You Must Be Eating Gluten for Tests to Work

This is the single most important preparation detail. Both the blood test and the biopsy detect your immune system’s reaction to gluten. If you’ve already cut gluten from your diet, your antibody levels can drop to normal and your intestinal lining can begin healing, producing a false negative on either test.

If you’ve been gluten-free and need accurate results, you’ll need to do a gluten challenge: eating gluten daily for a set period before testing. Current evidence suggests consuming 3 to 6 grams of gluten per day (roughly 1 to 2 slices of wheat bread) for at least 12 weeks before testing to optimize accuracy. If that amount causes severe symptoms, an abbreviated challenge of 6 to 12 weeks is considered acceptable, though it slightly increases the chance of inconclusive results. Historically, the recommendation was 10 grams per day for 6 to 8 weeks, but more recent research shows the lower amount over a longer period works well.

If you haven’t started a gluten-free diet yet, get tested first. It’s much easier to complete testing while you’re still eating normally than to reintroduce gluten later.

Genetic Testing: Useful for Ruling It Out

Genetic testing for celiac disease looks at two gene variants called HLA-DQ2 and HLA-DQ8. About 30 to 40 percent of the general population carries one of these genes, so having them doesn’t mean you have celiac disease. But if you test negative for both, celiac disease is essentially ruled out. This makes genetic testing most useful when results are unclear, such as when someone has been gluten-free too long for antibody tests to be reliable, or when family members want to know their risk. A primary care doctor can order HLA typing, or you can request it through a commercial lab.
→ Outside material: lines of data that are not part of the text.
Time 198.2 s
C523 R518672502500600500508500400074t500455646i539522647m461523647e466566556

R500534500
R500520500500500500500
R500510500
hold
Where to Find a Gastroenterologist

If your blood work is positive and you need an endoscopy, your primary care doctor will typically refer you to a gastroenterologist. If you want to seek one out directly, celiac disease foundations maintain directories of physicians experienced with the condition. University-affiliated medical centers and large health systems often have dedicated celiac disease programs with gastroenterologists who see high volumes of cases, which matters because experience affects biopsy quality.

Wait times for a gastroenterology appointment vary widely by region, from a few weeks to several months. While you wait, keep eating gluten. Stopping before your endoscopy can compromise the biopsy results, leaving you without a definitive answer after an invasive procedure.